What are they doing differently and why can't we do that?
I do not know exactly what is being done here, but I can say that I am aware of two techniques for sending bit streams over parallel wires while keeping the bits in order:
1. The lengths of all wires are meticulously matched so that signals arrive at the same time. Then the hardware simply assumes that the bits coming off each wire are in sequence by wire order. This is done in computers for high speed interfaces such as memory or graphics. If you have ever seen squiggly traces on a PCB going to a high speed device, they were done to get the lengths to be exactly the same so the signals arrive at the same time across each. This is how data transfers from dual channel DDR4 RAM where 64 bits are received simultaneously occur without reordering bits.

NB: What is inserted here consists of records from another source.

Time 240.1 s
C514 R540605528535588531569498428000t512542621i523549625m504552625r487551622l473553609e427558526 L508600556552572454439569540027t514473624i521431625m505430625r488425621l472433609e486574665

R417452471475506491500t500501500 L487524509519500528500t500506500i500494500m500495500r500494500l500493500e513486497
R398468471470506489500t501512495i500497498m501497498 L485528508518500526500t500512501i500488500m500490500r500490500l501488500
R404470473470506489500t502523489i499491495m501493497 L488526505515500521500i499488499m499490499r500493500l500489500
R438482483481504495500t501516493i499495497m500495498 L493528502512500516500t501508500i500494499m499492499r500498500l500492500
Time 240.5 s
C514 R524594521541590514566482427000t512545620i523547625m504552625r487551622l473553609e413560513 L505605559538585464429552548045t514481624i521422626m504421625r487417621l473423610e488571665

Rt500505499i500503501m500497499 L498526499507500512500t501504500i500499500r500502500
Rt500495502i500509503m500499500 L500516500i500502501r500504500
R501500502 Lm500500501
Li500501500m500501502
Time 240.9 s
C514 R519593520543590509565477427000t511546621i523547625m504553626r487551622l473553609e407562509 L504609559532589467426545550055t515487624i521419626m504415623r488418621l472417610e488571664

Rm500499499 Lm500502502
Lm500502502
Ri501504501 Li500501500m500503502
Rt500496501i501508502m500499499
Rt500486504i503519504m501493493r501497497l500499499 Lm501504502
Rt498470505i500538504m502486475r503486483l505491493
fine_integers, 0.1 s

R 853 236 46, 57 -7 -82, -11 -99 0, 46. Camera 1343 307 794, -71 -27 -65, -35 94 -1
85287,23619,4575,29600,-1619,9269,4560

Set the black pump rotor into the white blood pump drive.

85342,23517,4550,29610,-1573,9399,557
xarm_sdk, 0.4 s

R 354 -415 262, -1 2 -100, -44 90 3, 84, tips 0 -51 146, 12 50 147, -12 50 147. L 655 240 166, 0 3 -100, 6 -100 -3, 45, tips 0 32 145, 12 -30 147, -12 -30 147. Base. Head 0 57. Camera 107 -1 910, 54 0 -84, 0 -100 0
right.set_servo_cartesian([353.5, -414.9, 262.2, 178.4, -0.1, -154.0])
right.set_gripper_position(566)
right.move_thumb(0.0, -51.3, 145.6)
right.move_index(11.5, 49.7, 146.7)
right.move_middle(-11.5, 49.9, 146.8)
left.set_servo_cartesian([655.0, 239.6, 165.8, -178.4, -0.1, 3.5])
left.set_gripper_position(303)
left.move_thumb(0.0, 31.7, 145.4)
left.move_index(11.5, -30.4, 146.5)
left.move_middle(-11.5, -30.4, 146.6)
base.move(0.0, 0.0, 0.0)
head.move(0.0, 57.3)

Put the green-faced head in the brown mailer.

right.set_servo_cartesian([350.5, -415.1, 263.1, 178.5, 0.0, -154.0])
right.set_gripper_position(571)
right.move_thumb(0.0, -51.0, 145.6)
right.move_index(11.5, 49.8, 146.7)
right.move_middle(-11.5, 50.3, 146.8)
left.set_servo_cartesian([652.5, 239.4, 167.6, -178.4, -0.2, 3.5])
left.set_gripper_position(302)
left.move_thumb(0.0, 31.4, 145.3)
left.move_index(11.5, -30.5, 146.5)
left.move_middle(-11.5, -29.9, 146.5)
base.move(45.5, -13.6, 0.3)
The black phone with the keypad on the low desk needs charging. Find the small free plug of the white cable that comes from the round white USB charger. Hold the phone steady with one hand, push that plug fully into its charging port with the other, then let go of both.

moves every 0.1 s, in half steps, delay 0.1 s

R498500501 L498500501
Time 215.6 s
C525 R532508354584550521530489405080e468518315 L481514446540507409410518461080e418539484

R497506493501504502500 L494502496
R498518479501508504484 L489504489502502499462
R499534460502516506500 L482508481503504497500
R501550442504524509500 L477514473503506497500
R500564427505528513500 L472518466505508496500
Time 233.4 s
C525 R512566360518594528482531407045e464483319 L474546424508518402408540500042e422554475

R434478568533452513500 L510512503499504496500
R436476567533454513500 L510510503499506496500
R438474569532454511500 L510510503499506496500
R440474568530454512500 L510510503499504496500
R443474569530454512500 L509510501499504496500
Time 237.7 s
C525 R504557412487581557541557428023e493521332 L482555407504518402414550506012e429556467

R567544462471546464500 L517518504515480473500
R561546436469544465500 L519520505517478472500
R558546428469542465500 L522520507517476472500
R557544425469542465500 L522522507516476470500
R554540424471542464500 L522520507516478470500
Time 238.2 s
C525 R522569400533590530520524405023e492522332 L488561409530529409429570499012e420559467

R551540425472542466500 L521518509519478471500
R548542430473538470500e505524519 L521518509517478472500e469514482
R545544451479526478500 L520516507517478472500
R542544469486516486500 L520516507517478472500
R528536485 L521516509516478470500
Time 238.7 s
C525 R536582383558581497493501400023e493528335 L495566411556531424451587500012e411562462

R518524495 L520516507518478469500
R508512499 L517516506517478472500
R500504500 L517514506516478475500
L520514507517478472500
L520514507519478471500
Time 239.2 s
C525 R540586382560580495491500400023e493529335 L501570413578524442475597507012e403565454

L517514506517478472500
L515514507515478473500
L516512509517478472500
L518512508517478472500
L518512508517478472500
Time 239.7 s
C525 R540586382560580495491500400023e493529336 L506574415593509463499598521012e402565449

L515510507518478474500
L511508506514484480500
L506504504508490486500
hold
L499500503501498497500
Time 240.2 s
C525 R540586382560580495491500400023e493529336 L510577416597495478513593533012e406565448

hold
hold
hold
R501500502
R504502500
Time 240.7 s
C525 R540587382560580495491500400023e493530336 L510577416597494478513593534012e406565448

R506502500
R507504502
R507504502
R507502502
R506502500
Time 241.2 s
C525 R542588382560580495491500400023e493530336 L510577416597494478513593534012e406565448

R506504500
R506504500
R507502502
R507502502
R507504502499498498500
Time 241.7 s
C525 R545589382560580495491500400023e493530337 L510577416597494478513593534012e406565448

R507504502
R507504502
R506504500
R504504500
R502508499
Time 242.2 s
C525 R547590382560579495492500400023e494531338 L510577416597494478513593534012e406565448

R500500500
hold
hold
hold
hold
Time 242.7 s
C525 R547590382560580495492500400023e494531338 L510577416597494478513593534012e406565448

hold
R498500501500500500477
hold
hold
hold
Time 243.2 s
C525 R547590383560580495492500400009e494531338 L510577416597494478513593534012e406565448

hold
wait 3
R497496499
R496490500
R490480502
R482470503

2. The lengths of wires are not matched and may be of different lengths up to some tolerance. Deskew buffers then are used to emulate matched lengths. In the case of twisted pair Ethernet, the wire pairs are not equal length because the twist rates vary to avoid interference from having the same twist rates. The result is the Ethernet PHY must implement a deskew buffer to compensate for the mismatched lengths and present the illusion of the wire lengths being matched. This is part of the Ethernet standard and likely applies to Ethernet over fiber too. The IEEE has a pdf talking about this on 800 Gb/sec Ethernet:
> What are they doing differently and why can't we do that?
You're (incorrectly) assuming they're doing Ethernet/IP in that test setup. They aren't (this is implied by the results section discussing various FEC, which is below even Ethernet framing), so it's just a petabit of raw layer 1 bandwidth.
It's also important to note that many optical links don't use ethernet as a protocol either (SDH/SONET are the common ones), although this is changing more and more.
You don't really want to, but if you configure all of the LAG participants on the path to do round-robin or similar balancing rather than hashing based on addresses, you can have data in one flow that exceeds an individual connection. You'll also be pretty likely to get out of order data, and tcp receivers will exercise their reassembly buffer, which will kill performance and you'll rapidly wish you hadn't done all that configuration work. If you do need more than one link's worth of throughput, you'll almost always do better by running multiple flows, but you may need still need to configure your network so it hashes in a way that you can get diverse paths between two hosts, defaults might not give you diversity even on different flows.
They're not combining anything, they're sending 19 copies of one signal down 19 strands (with some offsets so they interfere in awkward ways), applying some signal processing to correct the interference which they say makes it realistic, and declaring that they've calculated the total capacity of the medium.
What you do with it at the higher layers is entirely up to you.
But, ethernet could totally do that, by essentially demuxing the parts of an individual packet and sending them in parallel across a bunch of links, and remuxing them at the other end. I'm not aware of anyone having bothered to implement it.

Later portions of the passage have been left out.